Пестряков хорошо помнил день своего знакомства с Таранцом. Танки сосредоточились в овраге, поросшем мелким кустарником; они вот-вот должны были войти в прорыв. Новый замполит проводил беседу на тему «Права и обязанности членов ВКП(б)». И вот во время беседы фашисты устроили артналет. Замполит приказал всем укрыться под танками: нет безопаснее, укромнее места, — а сам остался сидеть, где сидел, и закругляться со своей беседой не торопился. Пестряков лежал под танком и с тревогой следил за оратором, вокруг которого на все голоса пели осколки. Потом уже, когда и беседа и артналет закончились, Пестряков подошел к новому замполиту и сделал ему строгое внушение. Столько седых волос, а вел себя как мальчишка! И главное — нашел перед кем свою смелость показывать! Перед десантниками! Пестрякову понравилось, как новый замполит воспринял выговор от него, рядового бойца. Он признался, что не прав, и просил не рассматривать его поведение как ухарство. Замполит замялся, но объяснил, что, когда вел беседу на такую тему, ему показалось оскорбительным и недостойным прятаться от внезапного артналета. Пестряков понял его душой, и с тех пор между ними установились приятельские отношения.

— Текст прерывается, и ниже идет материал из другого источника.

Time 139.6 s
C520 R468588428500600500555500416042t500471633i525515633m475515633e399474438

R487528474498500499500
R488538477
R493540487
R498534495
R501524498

Таранец уже не раз заговаривал с Пестряковым о вступлении в партию и предложил свою рекомендацию. Эх, если бы они встретились в начале войны! Если бы Пестряков меньше бродяжничал по госпиталям и не кочевал бы все время из части в часть! А вступить в партию в самом конце войны — еще кто-нибудь потом скажет, а не скажет, так подумает, что он, Петр Аполлинариевич, выжидал всю войну, сомневался в победе, боялся вступить в партию в самую трудную пору. Если говорить откровенно, он и сам уважительнее относился к тем, кто стал коммунистом в самую тяжелую годину, еще до победы на Волге…
Но сегодня, сидя в помещичьем кресле и слушая Таранца, Пестряков пришел к твердому решению: после этой боевой операции, на следующем же привале, он подаст Таранцу заявление. Вот Настенька, если жива, обрадуется: отец на старости лет стал партийным!